This morning we released our interim results for 2015. The Group delivered solid growth in Africa during the first half of the year despite economic challenges facing sub-Saharan Africa.
Group headline earnings increased by 27% to R10 529 million and headline earnings per share (HEPS) increased by 27% to 651 cents.
Results highlights for the six months to 30 June 2015:
Total dividend per ordinary share: 303 cents per share, up 17% from 1H14
Tier 1 capital adequacy ratio: 13.7% (1H14: 12.7%)

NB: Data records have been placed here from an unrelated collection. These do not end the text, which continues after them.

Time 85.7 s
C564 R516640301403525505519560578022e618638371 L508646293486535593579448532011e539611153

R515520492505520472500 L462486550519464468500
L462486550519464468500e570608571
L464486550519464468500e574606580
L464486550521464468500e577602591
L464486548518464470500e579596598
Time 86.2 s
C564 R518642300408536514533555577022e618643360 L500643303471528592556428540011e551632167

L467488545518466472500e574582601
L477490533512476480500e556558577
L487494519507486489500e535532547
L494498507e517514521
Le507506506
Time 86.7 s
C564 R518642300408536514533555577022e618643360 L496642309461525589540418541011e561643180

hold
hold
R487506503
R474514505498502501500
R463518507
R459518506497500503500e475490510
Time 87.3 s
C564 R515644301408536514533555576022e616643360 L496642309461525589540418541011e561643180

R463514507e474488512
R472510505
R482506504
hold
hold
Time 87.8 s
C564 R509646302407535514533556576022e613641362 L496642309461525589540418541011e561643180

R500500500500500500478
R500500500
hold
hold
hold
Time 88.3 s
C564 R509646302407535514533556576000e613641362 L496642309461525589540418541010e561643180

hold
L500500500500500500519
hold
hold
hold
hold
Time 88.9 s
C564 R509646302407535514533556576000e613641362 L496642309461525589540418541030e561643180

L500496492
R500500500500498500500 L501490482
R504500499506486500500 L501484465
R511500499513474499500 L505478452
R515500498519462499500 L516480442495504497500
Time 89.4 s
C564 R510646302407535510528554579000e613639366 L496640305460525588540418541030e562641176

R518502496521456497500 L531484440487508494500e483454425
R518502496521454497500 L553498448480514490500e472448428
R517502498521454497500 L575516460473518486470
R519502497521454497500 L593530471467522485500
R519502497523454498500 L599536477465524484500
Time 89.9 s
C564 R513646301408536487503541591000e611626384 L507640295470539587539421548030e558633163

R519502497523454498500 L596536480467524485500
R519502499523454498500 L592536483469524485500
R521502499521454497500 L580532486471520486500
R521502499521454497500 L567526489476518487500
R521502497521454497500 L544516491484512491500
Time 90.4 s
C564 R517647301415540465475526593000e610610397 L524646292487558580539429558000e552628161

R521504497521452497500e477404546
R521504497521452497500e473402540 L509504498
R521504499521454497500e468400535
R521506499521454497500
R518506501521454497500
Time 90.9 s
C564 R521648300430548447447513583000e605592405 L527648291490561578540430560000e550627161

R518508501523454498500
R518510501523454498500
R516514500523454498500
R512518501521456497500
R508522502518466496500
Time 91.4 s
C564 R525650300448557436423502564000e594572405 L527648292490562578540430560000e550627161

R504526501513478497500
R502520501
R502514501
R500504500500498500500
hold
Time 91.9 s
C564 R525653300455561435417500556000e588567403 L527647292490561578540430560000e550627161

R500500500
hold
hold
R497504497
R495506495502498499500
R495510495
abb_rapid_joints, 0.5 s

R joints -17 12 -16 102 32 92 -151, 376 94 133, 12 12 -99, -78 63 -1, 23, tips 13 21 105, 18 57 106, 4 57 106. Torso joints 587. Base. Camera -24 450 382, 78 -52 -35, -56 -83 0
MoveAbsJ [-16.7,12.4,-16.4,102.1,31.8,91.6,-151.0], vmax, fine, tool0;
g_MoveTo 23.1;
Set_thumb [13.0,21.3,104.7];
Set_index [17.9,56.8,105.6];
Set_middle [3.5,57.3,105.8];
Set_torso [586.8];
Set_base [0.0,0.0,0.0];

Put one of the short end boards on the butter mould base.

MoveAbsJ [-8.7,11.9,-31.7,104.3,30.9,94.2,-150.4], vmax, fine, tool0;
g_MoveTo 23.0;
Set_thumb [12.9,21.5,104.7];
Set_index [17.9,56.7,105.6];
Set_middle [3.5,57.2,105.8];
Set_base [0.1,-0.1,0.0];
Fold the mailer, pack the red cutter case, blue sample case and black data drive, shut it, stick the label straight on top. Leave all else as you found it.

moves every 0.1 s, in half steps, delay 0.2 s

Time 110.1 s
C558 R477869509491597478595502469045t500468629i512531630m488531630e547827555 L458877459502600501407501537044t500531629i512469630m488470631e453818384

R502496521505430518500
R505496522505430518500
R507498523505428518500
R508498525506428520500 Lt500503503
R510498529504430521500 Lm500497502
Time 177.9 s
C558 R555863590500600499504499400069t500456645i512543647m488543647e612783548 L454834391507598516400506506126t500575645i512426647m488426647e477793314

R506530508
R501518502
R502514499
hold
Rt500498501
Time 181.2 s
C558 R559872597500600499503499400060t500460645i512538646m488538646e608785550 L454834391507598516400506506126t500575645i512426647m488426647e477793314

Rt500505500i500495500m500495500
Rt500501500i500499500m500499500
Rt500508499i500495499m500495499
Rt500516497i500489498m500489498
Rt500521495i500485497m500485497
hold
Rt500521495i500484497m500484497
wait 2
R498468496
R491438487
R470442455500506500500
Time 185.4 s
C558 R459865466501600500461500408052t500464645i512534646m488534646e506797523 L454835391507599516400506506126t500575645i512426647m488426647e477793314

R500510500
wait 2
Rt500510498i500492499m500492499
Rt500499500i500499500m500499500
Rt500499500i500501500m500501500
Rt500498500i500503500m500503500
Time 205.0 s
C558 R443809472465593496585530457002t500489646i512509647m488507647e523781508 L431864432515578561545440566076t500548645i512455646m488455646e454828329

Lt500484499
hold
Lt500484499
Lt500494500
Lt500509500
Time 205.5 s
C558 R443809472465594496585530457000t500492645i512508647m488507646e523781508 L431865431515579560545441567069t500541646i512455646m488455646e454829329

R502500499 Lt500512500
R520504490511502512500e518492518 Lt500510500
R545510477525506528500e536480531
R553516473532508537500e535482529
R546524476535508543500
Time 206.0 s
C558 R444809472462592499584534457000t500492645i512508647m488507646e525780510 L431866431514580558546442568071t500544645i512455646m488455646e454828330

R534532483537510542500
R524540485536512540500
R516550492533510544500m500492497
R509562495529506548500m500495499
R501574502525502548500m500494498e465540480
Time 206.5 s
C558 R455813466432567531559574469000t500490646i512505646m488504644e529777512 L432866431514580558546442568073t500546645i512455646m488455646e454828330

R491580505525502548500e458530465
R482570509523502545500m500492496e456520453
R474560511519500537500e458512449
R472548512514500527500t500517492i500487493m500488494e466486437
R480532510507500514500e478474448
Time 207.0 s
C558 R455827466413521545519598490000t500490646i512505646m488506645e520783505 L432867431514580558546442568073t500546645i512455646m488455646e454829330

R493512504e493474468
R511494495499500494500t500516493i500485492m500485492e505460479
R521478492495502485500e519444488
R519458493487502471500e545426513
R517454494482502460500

Net asset value (NAV) per share: Increased by 6%
Return on equity (ROE): increased to 15.1% from 12.7%
Cost to income ratio: 56.7% from 55.3%
Credit loss ratio: declined to 0.99% from 1.13%
Global growth of 2.2% in the first quarter of 2015 underperformed the International Monetary Fund expectations set at the beginning of the year. The economic recovery in the Eurozone seems broadly on track, while in South Africa, the lower oil price has temporarily lowered inflation but electricity shortages, accompanied by subdued consumer and business confidence, restricted economic growth to 2.1%.
Overall, although economic growth has subsided slightly from the 5% achieved in 2014, sub-Saharan Africa remains one of the world’s fastest growing regions.
Global growth of 3.3% is expected in 2015 and South Africa’s economic growth outlook remains around 2% for 2015 and 2016.
Our Group Chief Executive Sim Tshabalala reaffirmed the Group’s strong position at the results presentation and said in spite of the evident economic challenges Standard Bank Group remains committed to making progress, delivering value and equity to our customers and shareholders. We will continue to leverage our brand, market positioning and talented staff to better service our clients and customers across Africa.